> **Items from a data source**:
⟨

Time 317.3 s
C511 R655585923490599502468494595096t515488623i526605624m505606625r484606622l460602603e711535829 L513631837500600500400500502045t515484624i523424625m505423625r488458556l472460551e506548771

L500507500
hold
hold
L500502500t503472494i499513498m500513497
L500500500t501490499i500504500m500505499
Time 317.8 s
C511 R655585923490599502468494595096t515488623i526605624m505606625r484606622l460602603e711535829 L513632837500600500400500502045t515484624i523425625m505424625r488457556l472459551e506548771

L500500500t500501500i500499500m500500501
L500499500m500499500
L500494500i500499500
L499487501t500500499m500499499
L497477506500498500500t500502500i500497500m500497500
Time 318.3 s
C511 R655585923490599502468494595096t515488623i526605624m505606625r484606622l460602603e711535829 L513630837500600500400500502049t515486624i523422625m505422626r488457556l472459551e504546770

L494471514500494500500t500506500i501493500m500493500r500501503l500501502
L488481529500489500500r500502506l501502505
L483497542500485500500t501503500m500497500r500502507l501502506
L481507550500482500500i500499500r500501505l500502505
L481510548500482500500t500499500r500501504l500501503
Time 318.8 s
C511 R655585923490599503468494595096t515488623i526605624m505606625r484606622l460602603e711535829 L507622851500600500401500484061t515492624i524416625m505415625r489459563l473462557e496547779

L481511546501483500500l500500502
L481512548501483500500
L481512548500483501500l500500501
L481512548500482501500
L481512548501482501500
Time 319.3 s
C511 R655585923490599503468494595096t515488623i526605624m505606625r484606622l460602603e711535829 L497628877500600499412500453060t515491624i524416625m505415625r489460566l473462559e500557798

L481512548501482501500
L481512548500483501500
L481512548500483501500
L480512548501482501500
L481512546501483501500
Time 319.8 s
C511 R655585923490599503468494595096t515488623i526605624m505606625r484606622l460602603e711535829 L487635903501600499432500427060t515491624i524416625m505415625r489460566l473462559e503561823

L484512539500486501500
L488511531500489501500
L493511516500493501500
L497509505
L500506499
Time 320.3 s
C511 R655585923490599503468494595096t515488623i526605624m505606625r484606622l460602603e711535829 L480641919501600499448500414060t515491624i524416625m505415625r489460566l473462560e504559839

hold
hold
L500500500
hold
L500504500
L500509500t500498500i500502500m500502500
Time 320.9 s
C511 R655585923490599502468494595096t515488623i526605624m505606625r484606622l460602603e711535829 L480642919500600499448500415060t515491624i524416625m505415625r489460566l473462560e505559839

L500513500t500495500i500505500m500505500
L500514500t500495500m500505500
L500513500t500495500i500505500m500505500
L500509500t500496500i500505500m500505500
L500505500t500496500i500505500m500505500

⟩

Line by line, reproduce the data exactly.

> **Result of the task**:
Time 317.3 s
C511 R655585923490599502468494595096t515488623i526605624m505606625r484606622l460602603e711535829 L513631837500600500400500502045t515484624i523424625m505423625r488458556l472460551e506548771

L500507500
hold
hold
L500502500t503472494i499513498m500513497
L500500500t501490499i500504500m500505499
Time 317.8 s
C511 R655585923490599502468494595096t515488623i526605624m505606625r484606622l460602603e711535829 L513632837500600500400500502045t515484624i523425625m505424625r488457556l472459551e506548771

L500500500t500501500i500499500m500500501
L500499500m500499500
L500494500i500499500
L499487501t500500499m500499499
L497477506500498500500t500502500i500497500m500497500
Time 318.3 s
C511 R655585923490599502468494595096t515488623i526605624m505606625r484606622l460602603e711535829 L513630837500600500400500502049t515486624i523422625m505422626r488457556l472459551e504546770

L494471514500494500500t500506500i501493500m500493500r500501503l500501502
L488481529500489500500r500502506l501502505
L483497542500485500500t501503500m500497500r500502507l501502506
L481507550500482500500i500499500r500501505l500502505
L481510548500482500500t500499500r500501504l500501503
Time 318.8 s
C511 R655585923490599503468494595096t515488623i526605624m505606625r484606622l460602603e711535829 L507622851500600500401500484061t515492624i524416625m505415625r489459563l473462557e496547779

L481511546501483500500l500500502
L481512548501483500500
L481512548500483501500l500500501
L481512548500482501500
L481512548501482501500
Time 319.3 s
C511 R655585923490599503468494595096t515488623i526605624m505606625r484606622l460602603e711535829 L497628877500600499412500453060t515491624i524416625m505415625r489460566l473462559e500557798

L481512548501482501500
L481512548500483501500
L481512548500483501500
L480512548501482501500
L481512546501483501500
Time 319.8 s
C511 R655585923490599503468494595096t515488623i526605624m505606625r484606622l460602603e711535829 L487635903501600499432500427060t515491624i524416625m505415625r489460566l473462559e503561823

L484512539500486501500
L488511531500489501500
L493511516500493501500
L497509505
L500506499
Time 320.3 s
C511 R655585923490599503468494595096t515488623i526605624m505606625r484606622l460602603e711535829 L480641919501600499448500414060t515491624i524416625m505415625r489460566l473462560e504559839

hold
hold
L500500500
hold
L500504500
L500509500t500498500i500502500m500502500
Time 320.9 s
C511 R655585923490599502468494595096t515488623i526605624m505606625r484606622l460602603e711535829 L480642919500600499448500415060t515491624i524416625m505415625r489460566l473462560e505559839

L500513500t500495500i500505500m500505500
L500514500t500495500m500505500
L500513500t500495500i500505500m500505500
L500509500t500496500i500505500m500505500
L500505500t500496500i500505500m500505500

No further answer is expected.